Discover more from hrbrmstr's Daily Drop
Drop #292 (2023-07-10): It Was The Myth Of Fingerprints
Fingerprinting TLS Clients & Servers; Fingerprinting Web Content; Fingerprinting HTTP Server Headers
Unlike Paul Simon's lyrical assertion, fingerprints across many contexts are far from the same.
Today, we look at digital fingerprints across some diverse contexts, but with similar purposes to help cybersecurity researchers identify potentially bad things.
Even if you're not in cybersecurity, I think the concepts in each section could spark some reader creativity to apply similar techniques in your own domains.
Fingerprinting TLS Clients & Servers
Most readers use their [networking] superpowers for “good”. Y'all browse, curl
, wget
, {request}/{reqwest}/{httr}— directly or via some fancy client/app — with the best of intentions; more often than not to pore over pictures of cats/doggos. Similarly, you stand up nginx/Caddy instances, Shiny servers, Jupyter Labs, Flask apps, and more to share useful content to the world (and, sometimes, inane memes).
Anyone in cybersecurity knows said assertions are not universally true. Trickbot and Emotet are two classic examples of this. Each has a client and server component that use the same encryption we rely on for a faux sense of safety in internet communications to accomplish their respective malicious tasks. However, it turns out we can use their use of this encryption tech against them when trying to detect their presence in our networks or on the internet.
We can do said detection with JA3/JA3S hashes.
Client-side JA3 hashes are a method for creating SSL/TLS client fingerprints in an easy-to-produce and shareable way.
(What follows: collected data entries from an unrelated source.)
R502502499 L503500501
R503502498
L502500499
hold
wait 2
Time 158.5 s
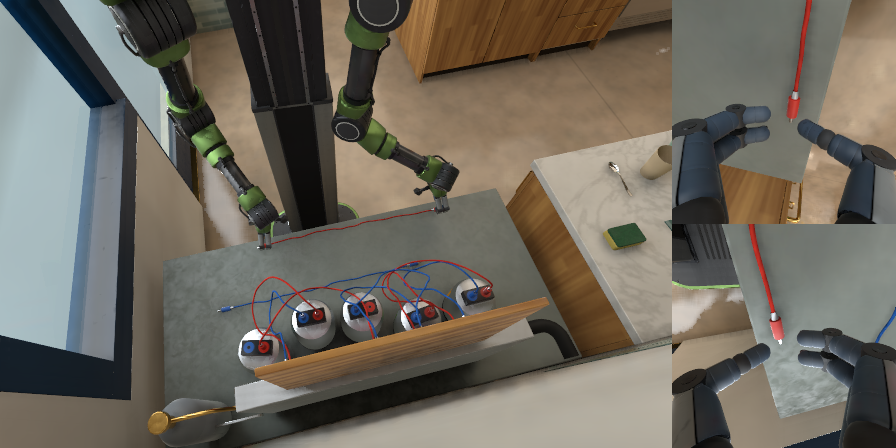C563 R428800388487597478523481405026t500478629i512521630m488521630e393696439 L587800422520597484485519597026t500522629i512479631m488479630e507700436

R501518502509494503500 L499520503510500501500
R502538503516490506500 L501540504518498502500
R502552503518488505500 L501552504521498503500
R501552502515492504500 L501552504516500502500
The algorithm was created by John Althouse, Jeff Atkinson, and Josh Atkins, and was inspired by the research and works of Lee Brotherston and his TLS Fingerprinting tool, FingerprinTLS.
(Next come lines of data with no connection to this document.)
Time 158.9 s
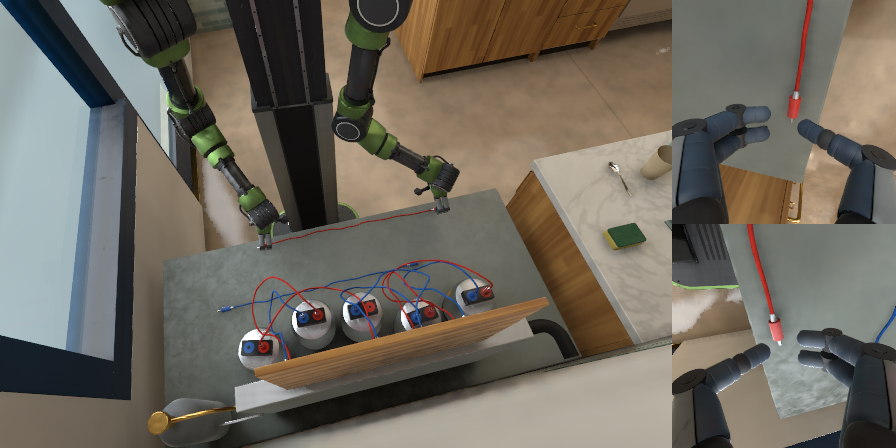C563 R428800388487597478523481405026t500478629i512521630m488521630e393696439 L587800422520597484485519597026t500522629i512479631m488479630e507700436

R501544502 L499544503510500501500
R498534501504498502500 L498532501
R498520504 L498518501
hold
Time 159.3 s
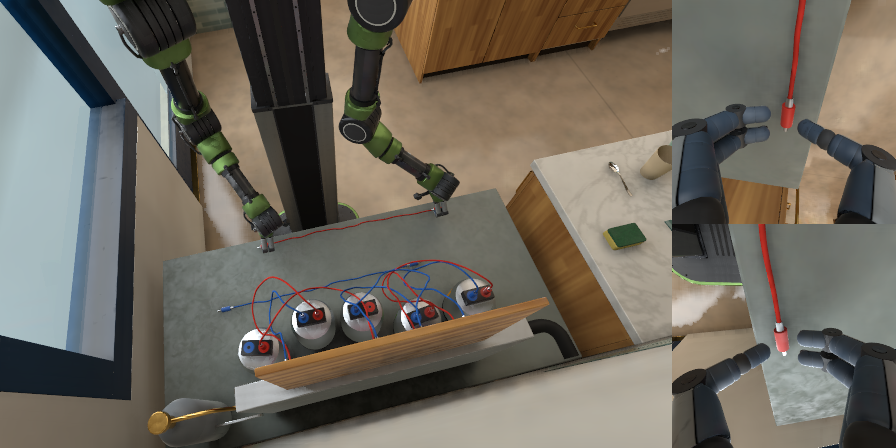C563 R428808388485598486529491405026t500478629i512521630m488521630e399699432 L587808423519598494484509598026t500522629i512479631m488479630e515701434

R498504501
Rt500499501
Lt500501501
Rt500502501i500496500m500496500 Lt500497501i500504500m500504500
JA3 hashes are generated by gathering the decimal values of the bytes for the following fields in the Client Hello packet:
SSL Version
Accepted Ciphers
List of Extensions
Elliptic Curves
Elliptic Curve Formats.
These values are then concatenated together in order, using a “,” to delimit each field and a “-” to delimit each value in each field. The resulting string is then hashed using the MD5 algorithm to create the final JA3 hash.
Similar to JA3 hashes, JA3S hashes are a method for creating SSL/TLS server fingerprints. While JA3 hashes focus on the client side of the SSL/TLS communication, JA3S hashes target the server side. The fingerprint is generated using attributes from the Server Hello packet.
For example, these are samples of Trickbot's and Emotet's JA3/JA3S client/server hashes:
JA3 = 6734f37431670b3ab4292b8f60f29984 ( Fingerprint of Trickbot )
JA3S = 623de93db17d313345d7ea481e7443cf ( Fingerprint of Command and Control Server Response )
JA3 = 4d7a28d6f2263ed61de88ca66eb011e3 ( Fingerprint of Emotet )
JA3S = 80b3a14bccc8598a1f3bbe83e71f735f ( Fingerprint of Command and Control Server Response )
Despite their usefulness, JA3 hashes have some limitations.
It is not uncommon for different client applications to have the same JA3 fingerprint, leading to false positives in detection. This can be due to clients behaving similarly enough to have the same hash or through intentional deception by attackers and bot developers.
JA3 hashes are also a static approach to detecting suspicious traffic in encrypted communications, similar to the traditional deep-packet-inspection signature-based approach. This means that they still rely on maintaining a database of malicious JA3 hashes and can be prone to overlap and (again) false positives.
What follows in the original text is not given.